CLOSE
Original image

Neuroscientists Explain How Deep Breathing May Calm the Mind

Original image

Yoga and meditation practitioners claim that breathing can calm the mind. Skeptics may think this is all in their heads. Well, it is. In the brainstem, to be precise.

Researchers have found a subgroup of about 175 neurons in the brainstem of mice that seem to monitor breathing rhythms and influence how calm or aroused the animal is, according to the study published today in Science.

These neurons are found in the breathing control center in the brainstem, surrounded by several thousand neurons that generate the breathing rhythm used by respiratory muscles.

The newly identified neurons, however, are not involved in generating breathing rhythms. Mice that lack these neurons are still able to breathe, but become exceptionally calm. When put in a new environment with a lot of exciting odors that normally incite the animals to explore, these mice take a laid-back approach and spend most of their time sitting and grooming.

The finding reveals one way that neurons behind a basic autonomous function such as breathing can communicate with areas governing higher-order mental states. It could explain why yogis and meditators can use slow, controlled breathing to achieve tranquil states, and why people in stressful situations or during panic attacks may benefit from taking deep breaths.

In other words, just like your mental state influences how you breathe, your breathing rhythm can also influence how you feel.

“We think this is a two-way connection,” Kevin Yackle, a researcher now at UC-San Francisco and the study’s co-author, tells mental_floss. “These neurons are monitoring the breathing activity and then relaying it back to the rest of the brain to indicate what the animal is doing. This breathing signal then influences the brain state of the animal.”

A SERENDIPITOUS FINDING

This was an unexpected finding for the researchers, Yackle says.

The study’s goal was to paint a more accurate picture of how each type of neuron contributes to breathing. Understanding the details of this machinery can have important medical implications, Yackle says.

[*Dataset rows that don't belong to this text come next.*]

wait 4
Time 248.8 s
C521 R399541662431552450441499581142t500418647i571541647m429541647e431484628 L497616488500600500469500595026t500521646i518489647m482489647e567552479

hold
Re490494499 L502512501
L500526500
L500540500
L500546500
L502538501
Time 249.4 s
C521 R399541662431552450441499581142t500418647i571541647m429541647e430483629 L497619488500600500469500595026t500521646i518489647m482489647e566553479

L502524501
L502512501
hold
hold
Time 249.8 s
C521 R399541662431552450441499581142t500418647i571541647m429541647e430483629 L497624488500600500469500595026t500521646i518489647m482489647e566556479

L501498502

In cardiology, for example, our detailed understanding of how the cardiac rhythm is generated has led to the development of medications that can control heart muscle contractions. “But when you think about breathing, we don't have any ways for pharmacologically controlling it,” Yackle says. Such a pharmacological approach could help preterm infants, for example, whose neural circuits for breathing are not fully developed, leaving them in need of mechanical ventilation.

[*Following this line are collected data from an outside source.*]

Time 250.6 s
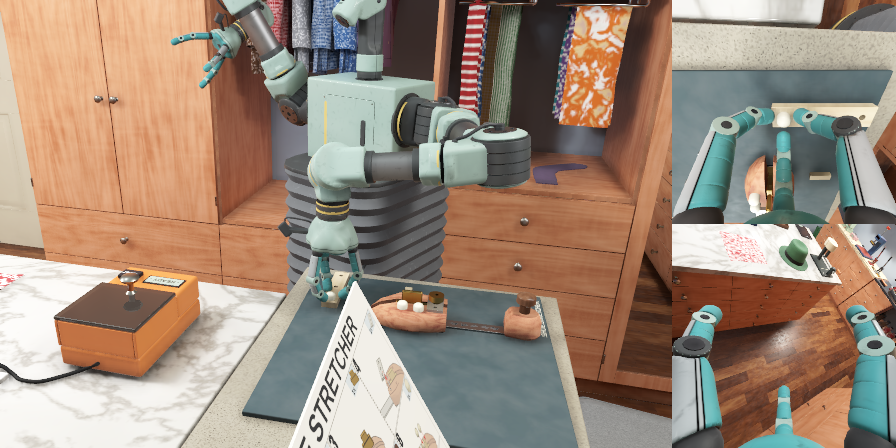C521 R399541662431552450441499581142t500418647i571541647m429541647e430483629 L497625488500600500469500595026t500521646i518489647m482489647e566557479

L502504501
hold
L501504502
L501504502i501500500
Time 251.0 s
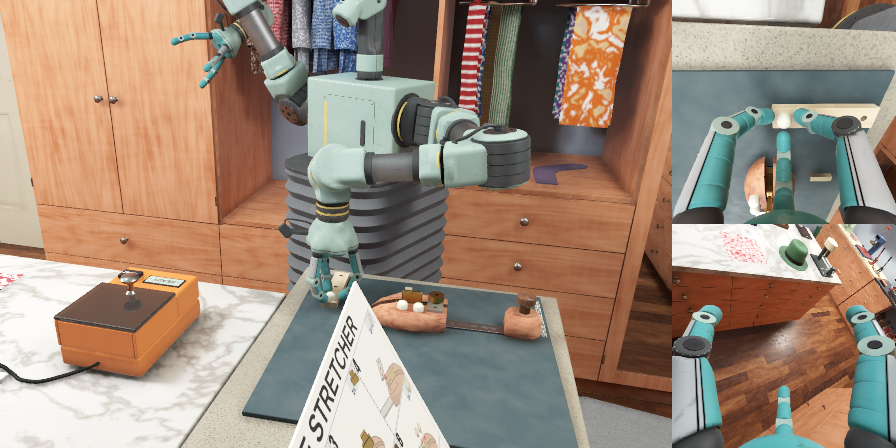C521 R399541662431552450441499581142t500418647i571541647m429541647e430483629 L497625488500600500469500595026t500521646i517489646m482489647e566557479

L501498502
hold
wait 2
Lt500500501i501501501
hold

The team started out by looking at a cluster of neurons called the preBötzinger Complex, which controls breathing rhythms. It was discovered in 1991 by Jack Feldman, a professor of neurobiology at UCLA and the co-author of the current study. (The same team recently revealed the biological importance of sighing.) The goal was to identify the different subsets of neurons within this cluster and find what each type of neuron does to contribute to breathing.

The researchers landed on a small group of 175 neurons with a particular genetic profile that suggested a crucial role in generating the breathing rhythm. But killing these cells in the brainstem of mice proved that their guess was wrong. The mice continued to breathe normally.

“I was really disappointed,” Yackle recalls. “But we had put so much effort in the project by that point that I just continued looking at it, trying to find what was happening.”

However, Yackle soon noticed one subtle difference: The mice were breathing more slowly.

An illustration of the pathway (green) that directly connects breathing center to arousal center and rest of the brain. Image Credit: Kevin Yackle, Lindsay A. Shwarz, Kaewen Kam, Jordan M. Sorokin, John R. Huguenard, Jack L. Feldman Liqun Luo, and Mark Krasnow

 

A CLOSED LOOP

One way to explain a shift like that was to imagine that the breathing pattern was influenced by the mental state of the animals. The researchers found more evidence for this idea.

Usually, mice explore a new cage by sniffing all throughout it. If the idea about a connection between breathing and the rest of the brain is true, then these bursts of short deep breaths could reinforce the alert state of the exploring animals, creating a feedback loop. But if a key component in this chain is missing, the loop is broken. When the researchers tested this theory, as expected, the mice that lacked the subgroup of neurons appeared less aroused than their unaffected cagemates when put in stimulating environments. The animals’ brain waves patterns, measured by EEG, also suggested a calm mental state.

Tracing the neurons revealed that they connect to another part of the brainstem, locus coeruleus, which is known for its role in physiological responses to stress, as well as alertness and attention.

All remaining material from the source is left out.